К чему, скажите мне, хранительная стража? –
Или Распятие казённая поклажа,
И вы боитеся воров или мышей? –
Иль мните важности придать Царю царей?
Иль покровительством спасаете могучим
Владыку, тернием венчанного колючим,
Христа, предавшего послушно плоть свою
Бичам мучителей, гвоздям и копию?
Иль опасаетесь, чтоб чернь не оскорбила
Того, чья казнь весь род Адамов искупила,
И, чтоб не потеснить гуляющих господ,
Пускать не велено сюда простой народ?
— Спасибо Ольежь. Это было очень поучительно. Но, знаете ли, свобода Слова обязана быть под диктатом точности. Слово не нуждается в инструкциях, оно дается сразу во всей своей полноте, тут вы правы, но, что же делать, когда нужно слепить в единую пирамиду микрофактики бытия.

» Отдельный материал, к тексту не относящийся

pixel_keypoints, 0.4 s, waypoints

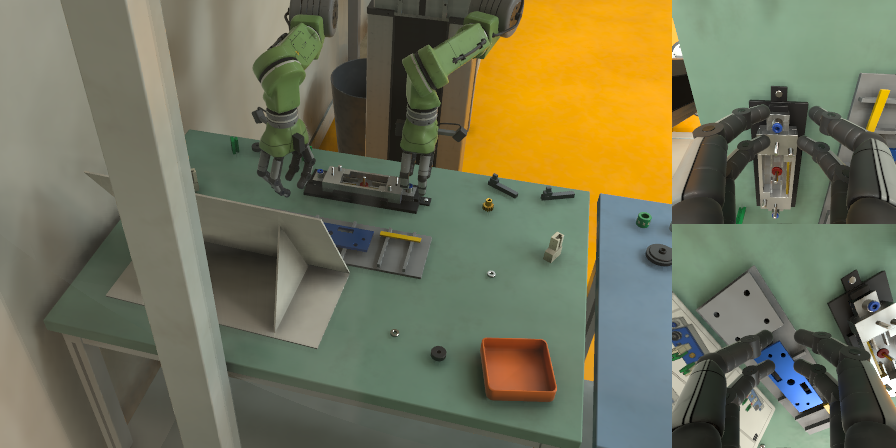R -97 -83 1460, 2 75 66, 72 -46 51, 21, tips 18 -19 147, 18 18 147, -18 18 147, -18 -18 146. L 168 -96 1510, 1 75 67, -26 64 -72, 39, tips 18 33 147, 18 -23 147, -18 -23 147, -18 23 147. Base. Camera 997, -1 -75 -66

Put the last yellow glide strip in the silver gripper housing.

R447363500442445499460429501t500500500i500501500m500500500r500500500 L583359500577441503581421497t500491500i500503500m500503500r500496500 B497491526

Иначе хаос, дисгармония и мерзость опустошения во славу сомнительного принципа «Я так вижу». Что скажете на этот счет?
— Месье Ришар, отвечу Вам не Я, а русский поэт
Давай ронять слова,
Как сад — янтарь и цедру,
Рассеянно и щедро,
Едва, едва, едва.
Не надо толковать,
Зачем так церемонно
Мареной и лимоном
Обрызнута листва.
Кто иглы заслезил
И хлынул через жерди
На ноты, к этажерке
Сквозь шлюзы жалюзи.
Кто коврик за дверьми
Рябиной иссурьмил,
Рядном сквозных, красивых
Трепещущих курсивов.
Ты спросишь, кто велит,
Чтоб август был велик,
Кому ничто не мелко,
Кто погружен в отделку
Кленового листа
И с дней Экклезиаста
Не покидал поста
За теской алебастра?
Ты спросишь, кто велит,
Чтоб губы астр и далий
Сентябрьские страдали?
Чтоб мелкий лист ракит
С седых кариатид
Слетал на сырость плит
Осенних госпиталей?
Ты спросишь, кто велит?
— Всесильный бог деталей,
Всесильный бог любви,
Ягайлов и Ядвиг.
Не знаю, решена ль
Загадка зги загробной,
Но жизнь, как тишина
Осенняя, — подробна.
— Ольежь, но это же лишь подтверждает мои слова.
— Отнюдь месье Ришар, это утверждает правоту именно моей мысли.
— ?
— !?
— ???
— !!!
— …
МЕТОДОЛОГИЯ (Январь)
«Меньше знаешь — больше умеешь!»
Гело Шеудженико
Бонжур мсье!
Вы пришли на консультацию к экзамену? Но зачем?
Что? За знаниями? Ну-ну. Многие знания, многие печали, так? Ну, или почти так? Вы уже со мной согласились и сказали «Верно!»? Спешу Вас огорчить, на самом деле — «Не верно». Вернее, все-таки, верно, но от этого правильней не становится. Ибо, что есть знание, как не объемный реестр чужих ошибок и неудач? Это не получилось, то не срослось, там-то не проявилось. А оглавление к этому — краткий список инструкций: правильно так-то, эффективней вот так-то, быстрей вот этак. И что в результате? Шаблоны, схемы, таблицы действий, мыслей, фантазий. А где здесь творчество?